Who underwhelmed? Who rose?

Who will roar like a lion, and who will miss the plane (or train, or bus) to front the dormant (but still mighty) Boks?

1. Eddie Jones swapped places with Wayne Pivac
Before the tournament, the Welsh coach was seen as being on the chopping block with the axe-man sharpening his blade. Now, the RFU is reading fine print, and Exeter are saying Rob Baxter is off-limits, while Wales was holding up tries in Paris and narrowly missing a Grand Slam.

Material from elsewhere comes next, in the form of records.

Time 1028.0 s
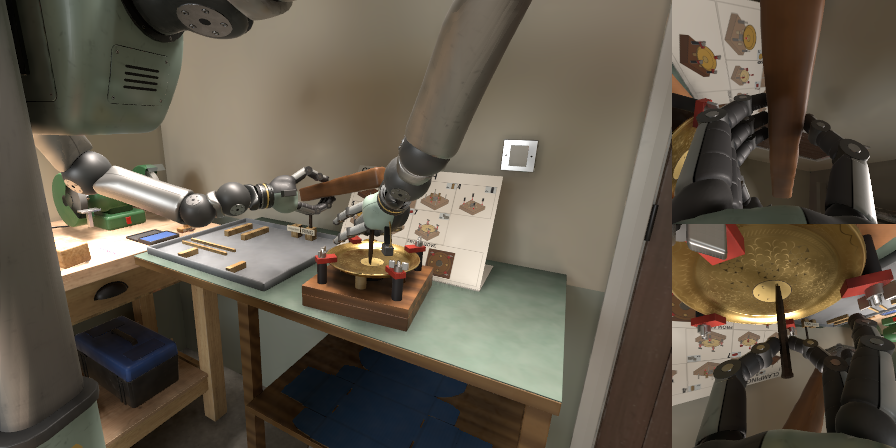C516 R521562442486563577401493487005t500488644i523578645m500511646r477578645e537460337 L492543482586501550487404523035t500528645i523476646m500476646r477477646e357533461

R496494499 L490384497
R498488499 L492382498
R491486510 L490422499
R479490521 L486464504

Long before the 2019 World Cup, Eddie admitted he is usually stale after four years, but there was never a more overplayed hand than the semi-final against New Zealand, and it even allowed RFU to skip a true review of why England lost to South Africa.

So, the biggest loser of this competition is Excuses Eddie. He blamed COVID, he blamed the media, he blamed time, he blamed space, but he never truly saw that the rest of us did: his team looks sullen, puffed-up, a bit slow of thought, and it is easier to get into the squad than be cut.

Having a first-ever negative point differential, and adding a lame defence (121 points conceded) to a stilted attack led to a negative Triple Crown. Jones has a release clause that allows England to change course without fearing the worst, and all of it can be traced back to the myopic stubbornness of the head coach.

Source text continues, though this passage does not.